Year of turmoil proves resilience of agriculture assets

Following fires and drought, the covid-19 pandemic presented a new challenge for Australia’s farmers, but financial returns for investors have remained steady and attractive.

This has been a challenging year for everyone, including Australia’s farmers.

Many, particularly in the eastern states, would have welcomed the relief of some good rainfall at the start of the year following many months, or even years, of drought conditions. Coupled with the horror bushfire season that the same region suffered in late 2019 and early 2020, many would have been looking ahead to the rest of the year in February with a belief that things would surely only get better.

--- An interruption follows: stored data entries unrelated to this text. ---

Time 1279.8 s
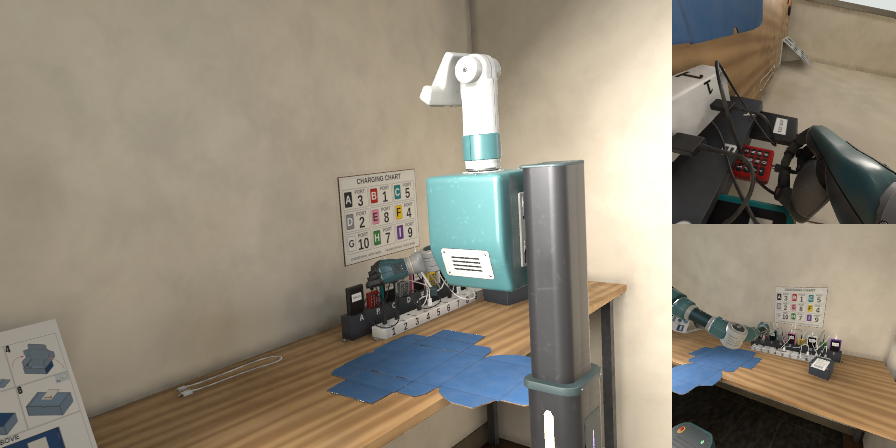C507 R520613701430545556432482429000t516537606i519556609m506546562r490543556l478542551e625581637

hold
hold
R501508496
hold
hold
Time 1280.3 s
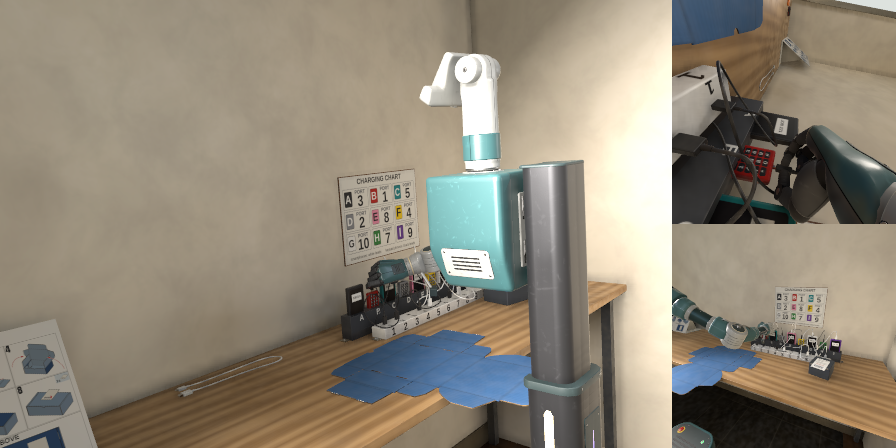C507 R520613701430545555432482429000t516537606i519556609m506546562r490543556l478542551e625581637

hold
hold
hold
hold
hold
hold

We all know what happened next.

The coronavirus pandemic took hold and swiftly led to some short-term supply chain disruption, the closing of international and domestic state borders and a need to ensure that business continuity plans were robust in case of outbreaks in processing facilities or on farms themselves – many of which are located far from urban centers where healthcare is difficult to access.

Australia, thankfully, has so far escaped the worst of the pandemic that has been seen in other countries (not forgetting Victoria’s extended lockdown, of course). This surely helped the country’s agriculture sector stay on its feet this year.

Regardless, the world needs food and fiber just as much during a pandemic as at any other time. So 2020 does seem to have borne out the long-held thesis of agricultural investment that the asset class is uncorrelated to other investments.

As stock markets tumbled (before recovering) and even some types of real assets previously thought to be relatively resilient, like airports, proved to be more exposed to risk than some would have thought, agriculture has continued to generate steady returns for investors.

The latest iteration of the Australian Farmland Index, now compiled by the Asian Association for Investors in Non-Listed Real Estate Vehicles after years of administration by NCREIF, showed that the total annualized return for Australian farmland at the end of Q3 2020 stood at 12.35 percent.

While this was admittedly lower than 2019’s Q3 figure of 14.37 percent, it is still a very healthy result in what has been a year of turmoil for many asset classes.

The fact that returns have only varied by around 2 percent also supports statements we have heard from investors that the volatility of agricultural assets is often overstated. Yes, you do get fluctuations in commodity prices and land values, but over a long period of time, returns are steady.

While the world, and Australia, is not yet out of the woods when it comes to covid-19, and there are other headwinds building for certain commodities thanks to the seemingly intractable trade dispute between Australia and China, 2020 has shown how resilient agricultural assets are.

It should prove a salient lesson for investors that farmland and other food-related assets can be useful, even necessary, parts of a diversified portfolio, helping to pick up the slack when other asset types suffer.

Everyone hopes that 2021 proves to be a bit smoother, but investors, fund managers and farm operators should take heart from the sector’s performance in 2020.